A bibliometric Analysis on Spectrum Sensing in Wireless Networks
Nyashadzashe Tamuka, Khulumani Sibanda

TL;DR
This paper conducts a bibliometric analysis of spectrum sensing in wireless networks, highlighting the superiority of machine learning models over traditional methods at low SNR and recommending further research in this area.
Contribution
It provides a comprehensive bibliometric review of spectrum sensing techniques and identifies the need for improved models at low SNR conditions.
Findings
Machine learning models outperform traditional techniques at low SNR.
Hybrid models show promising results in spectrum sensing.

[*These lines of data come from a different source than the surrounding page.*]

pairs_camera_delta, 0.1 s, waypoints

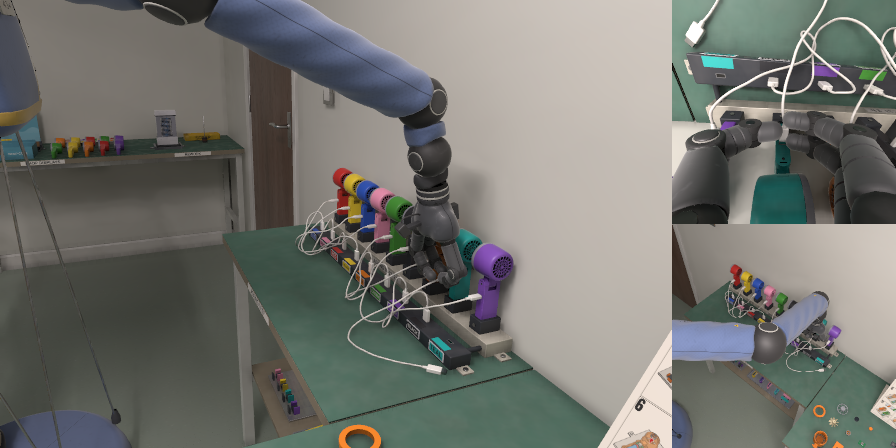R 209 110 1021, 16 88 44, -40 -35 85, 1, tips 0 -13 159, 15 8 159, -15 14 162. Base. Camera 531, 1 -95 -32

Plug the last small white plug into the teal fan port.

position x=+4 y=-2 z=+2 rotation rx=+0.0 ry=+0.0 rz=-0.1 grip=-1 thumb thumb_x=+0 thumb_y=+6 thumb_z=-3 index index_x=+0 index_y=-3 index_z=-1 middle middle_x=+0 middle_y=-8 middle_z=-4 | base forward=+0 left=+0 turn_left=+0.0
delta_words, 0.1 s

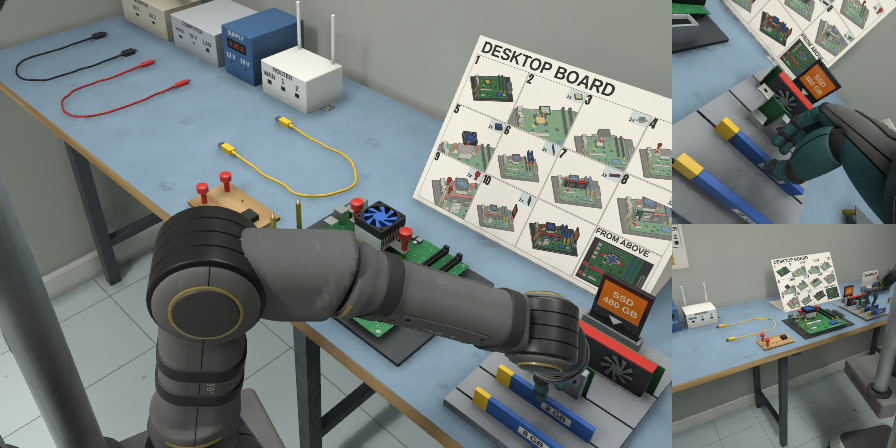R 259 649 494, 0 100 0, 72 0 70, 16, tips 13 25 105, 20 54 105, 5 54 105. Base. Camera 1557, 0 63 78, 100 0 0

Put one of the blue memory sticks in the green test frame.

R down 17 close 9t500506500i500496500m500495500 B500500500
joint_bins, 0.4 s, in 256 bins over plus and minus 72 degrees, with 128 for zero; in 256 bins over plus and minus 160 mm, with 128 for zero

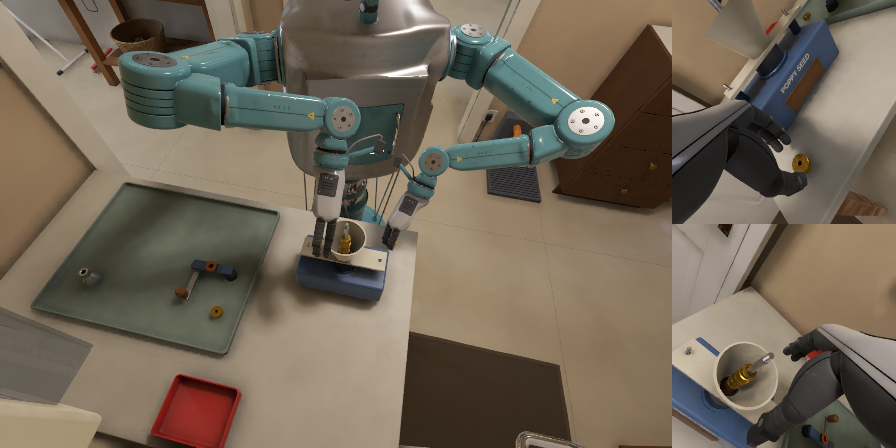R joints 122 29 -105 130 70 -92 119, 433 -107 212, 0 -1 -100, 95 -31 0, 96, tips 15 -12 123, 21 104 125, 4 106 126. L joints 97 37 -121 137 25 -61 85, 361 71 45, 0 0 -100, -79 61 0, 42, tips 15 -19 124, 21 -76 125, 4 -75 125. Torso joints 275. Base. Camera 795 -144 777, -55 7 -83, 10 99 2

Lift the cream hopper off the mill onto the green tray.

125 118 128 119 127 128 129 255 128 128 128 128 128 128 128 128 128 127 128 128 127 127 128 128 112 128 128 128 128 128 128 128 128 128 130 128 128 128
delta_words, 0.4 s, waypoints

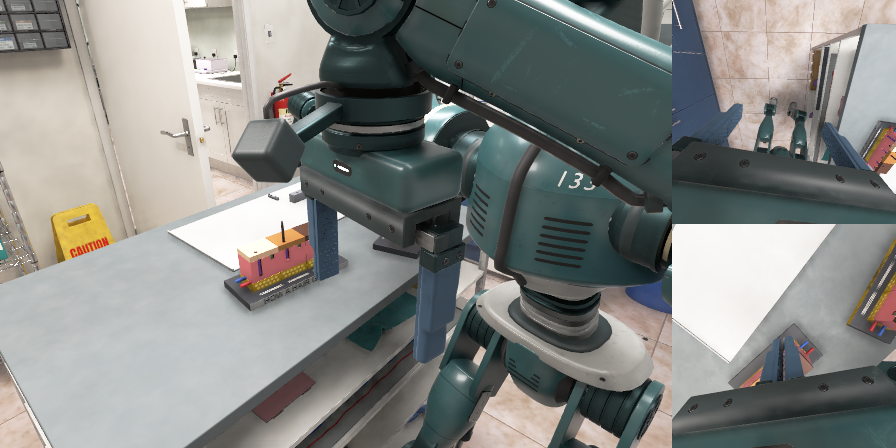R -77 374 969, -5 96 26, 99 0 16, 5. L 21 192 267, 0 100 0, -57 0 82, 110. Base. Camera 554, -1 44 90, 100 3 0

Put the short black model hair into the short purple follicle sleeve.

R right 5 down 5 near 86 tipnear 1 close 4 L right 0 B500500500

Further research is needed to develop models for low SNR scenarios.
Abstract
Spectrum scarcity is a prevalent problem in wireless networks due to the strict allotment of the spectrum (frequency bands) to licensed users by network regulatory bodies. Such an operation implies that the unlicensed users (secondary wireless spectrum users) have to evacuate the spectrum when the primary wireless spectrum users (licensed users) are utilizing the frequency bands to avoid interference. Cognitive radio alleviates the spectrum shortage by detecting unoccupied frequency bands. This reduces the underutilization of frequency bands in wireless networks. There have been numerous related studies on spectrum sensing, however, few studies have conducted a bibliometric analysis on this subject. The goal of this study was to conduct a bibliometric analysis on the optimization of spectrum sensing. The PRISMA methodology was the basis for the bibliometric analysis to identify the…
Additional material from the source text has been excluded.